Question regarding the speed up

yxuansu / NAG-BERT

[EACL'21] Non-Autoregressive with Pretrained Language Model

https://arxiv.org/abs/2102.08220

Apache License 2.0

61 stars 4 forks source link

Question regarding the speed up #2

Open allanj opened 3 years ago

allanj commented 3 years ago

I saw the paper use argmax as the equation to obtain the sequence. I understand that that would be a Viterbi algorithm, where the complexity is again O(n). I'm confused that how is it faster than Auto-Regressive approach

clearloveclearlove commented 3 years ago

I saw the paper use argmax as the equation to obtain the sequence. I understand that that would be a Viterbi algorithm, where the complexity is again O(n).

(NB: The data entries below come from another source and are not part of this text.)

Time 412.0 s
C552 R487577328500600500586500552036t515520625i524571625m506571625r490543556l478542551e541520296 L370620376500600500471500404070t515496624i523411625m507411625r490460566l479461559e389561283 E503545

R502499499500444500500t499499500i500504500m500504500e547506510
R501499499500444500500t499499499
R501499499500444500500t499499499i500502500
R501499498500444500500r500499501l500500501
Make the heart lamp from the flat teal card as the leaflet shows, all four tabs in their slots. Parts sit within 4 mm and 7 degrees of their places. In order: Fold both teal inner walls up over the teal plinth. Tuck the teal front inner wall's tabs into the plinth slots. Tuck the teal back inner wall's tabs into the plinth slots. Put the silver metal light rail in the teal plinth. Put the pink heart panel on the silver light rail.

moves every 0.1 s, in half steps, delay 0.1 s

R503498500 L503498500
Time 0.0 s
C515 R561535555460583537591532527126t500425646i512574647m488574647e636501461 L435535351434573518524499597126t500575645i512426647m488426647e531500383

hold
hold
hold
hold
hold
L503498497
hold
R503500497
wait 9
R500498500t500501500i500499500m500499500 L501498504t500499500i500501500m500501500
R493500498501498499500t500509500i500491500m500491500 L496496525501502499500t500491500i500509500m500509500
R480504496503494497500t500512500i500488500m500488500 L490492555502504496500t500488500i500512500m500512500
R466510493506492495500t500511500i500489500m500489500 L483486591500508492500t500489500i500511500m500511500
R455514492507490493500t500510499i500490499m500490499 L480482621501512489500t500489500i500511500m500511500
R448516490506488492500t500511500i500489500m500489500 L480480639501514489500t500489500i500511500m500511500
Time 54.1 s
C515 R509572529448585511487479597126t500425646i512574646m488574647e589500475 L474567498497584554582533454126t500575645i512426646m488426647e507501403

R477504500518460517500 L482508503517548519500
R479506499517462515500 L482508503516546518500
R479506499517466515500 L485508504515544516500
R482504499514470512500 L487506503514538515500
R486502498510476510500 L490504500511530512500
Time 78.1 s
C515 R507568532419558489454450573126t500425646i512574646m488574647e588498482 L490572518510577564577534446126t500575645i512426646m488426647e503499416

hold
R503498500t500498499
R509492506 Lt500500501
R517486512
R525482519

I'm confused that how is it faster than Auto-Regressive approach

i think the reason is that model only run once, then Viterbi decode. Auto-Regressive should run n

yxuansu commented 2 years ago

I saw the paper use argmax as the equation to obtain the sequence. I understand that that would be a Viterbi algorithm, where the complexity is again O(n). I'm confused that how is it faster than Auto-Regressive approach

Hello, thank you for your question. The speed up comes from the fact that NAG-BERT only do the forward computation once, as for autoregressive models they have to do forward pass n times where n is the length of output sequence.